I'm out of vodka and money. My semester is officially over. The way I see it, my finals are just forms I need to fill out in order to leave campus.
Hurricane Earl: Get Blown party at my house friday! Byob: bring your own bitch/booze. Must have 80s blown hair style, kazoo/noise maker (vuvuzelas/airhorns are allowed), and/or bubble wands. \n
Why am I even shocked you're doing this....
Who was that guy I met at your brother's house who had to get stitches in his ass?
So fucked up. Can't tell if I'm starving or about to puke. Playing it safe and eating froot loops. Tasty in, colorful out.

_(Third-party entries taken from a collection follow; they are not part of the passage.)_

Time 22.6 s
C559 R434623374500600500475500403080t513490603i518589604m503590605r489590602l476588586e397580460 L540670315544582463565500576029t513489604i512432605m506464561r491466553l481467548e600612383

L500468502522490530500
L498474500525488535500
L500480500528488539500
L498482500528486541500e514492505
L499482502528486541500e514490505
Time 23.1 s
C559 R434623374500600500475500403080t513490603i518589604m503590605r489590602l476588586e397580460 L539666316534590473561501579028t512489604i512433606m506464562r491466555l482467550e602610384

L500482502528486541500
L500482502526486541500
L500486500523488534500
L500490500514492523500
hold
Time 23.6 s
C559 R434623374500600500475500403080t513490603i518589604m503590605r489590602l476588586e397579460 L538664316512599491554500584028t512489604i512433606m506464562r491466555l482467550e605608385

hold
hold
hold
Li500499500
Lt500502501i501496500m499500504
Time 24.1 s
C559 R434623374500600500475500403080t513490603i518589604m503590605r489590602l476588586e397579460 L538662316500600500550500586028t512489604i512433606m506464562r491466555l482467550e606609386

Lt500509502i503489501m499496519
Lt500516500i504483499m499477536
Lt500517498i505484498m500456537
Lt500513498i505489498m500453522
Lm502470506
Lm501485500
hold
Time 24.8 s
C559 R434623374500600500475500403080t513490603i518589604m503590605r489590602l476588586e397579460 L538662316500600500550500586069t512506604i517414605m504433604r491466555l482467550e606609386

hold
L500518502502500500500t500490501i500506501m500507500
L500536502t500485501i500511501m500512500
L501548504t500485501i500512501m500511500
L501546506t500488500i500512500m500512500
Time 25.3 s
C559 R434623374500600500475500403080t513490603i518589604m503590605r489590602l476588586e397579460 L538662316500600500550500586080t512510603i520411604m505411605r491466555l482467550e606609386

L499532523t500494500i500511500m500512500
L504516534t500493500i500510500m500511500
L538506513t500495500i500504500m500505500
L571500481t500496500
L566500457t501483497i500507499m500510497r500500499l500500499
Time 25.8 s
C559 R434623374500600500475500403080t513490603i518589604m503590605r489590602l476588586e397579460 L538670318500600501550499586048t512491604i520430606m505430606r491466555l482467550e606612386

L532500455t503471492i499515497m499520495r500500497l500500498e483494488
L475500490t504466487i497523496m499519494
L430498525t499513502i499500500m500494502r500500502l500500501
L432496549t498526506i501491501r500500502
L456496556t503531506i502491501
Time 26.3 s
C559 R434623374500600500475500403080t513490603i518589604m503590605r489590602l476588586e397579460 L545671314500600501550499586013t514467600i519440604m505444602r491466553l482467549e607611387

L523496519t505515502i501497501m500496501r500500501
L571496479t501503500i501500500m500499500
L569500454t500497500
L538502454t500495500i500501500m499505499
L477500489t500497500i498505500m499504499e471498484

Restaurants Roasting People Who Gave Them Negative Yelp Reviews (25 Pics)
I ended up driving home on my birthday, he opened the door to puke on the highway, and animal balloons were flying out of the car the entire time. The people behind us got a show.
Just saw the guy with the plastic bag on his head riding his bike again...
I think he offered to cook me dinner or cook me for dinner. Not really sure. Just smiled and nodded.
Only you would have to block the fucking governor of Tennessee from reading your tweets
Remember the couple Steve and I heard and rated their sex based on the bed squeaks cuz we couldn't sleep through the noise? We got them back. They turned up the radio to drown us out.
Woman Posts Harassing DMs From Creep Online, Now He’s Upset Because People Told His Mom
Buy Actually if the police need to find my body I'm on an air mattress in an apartment near a McDonald's that's all I see out dat Window
I had to puke in a ditch beside a cow pasture and like 50 cows just stood there and watched. I could feel the judgment.
Is it bad that when someone says the phrase "helicopter dick" I immediately think of you?
How is it that I, the only one that didn't drink last night, was the only one puking out the car window?
There comes a point where there's just condoms and old mcdonalds in your garbage can and you can't tell if you've won or lost.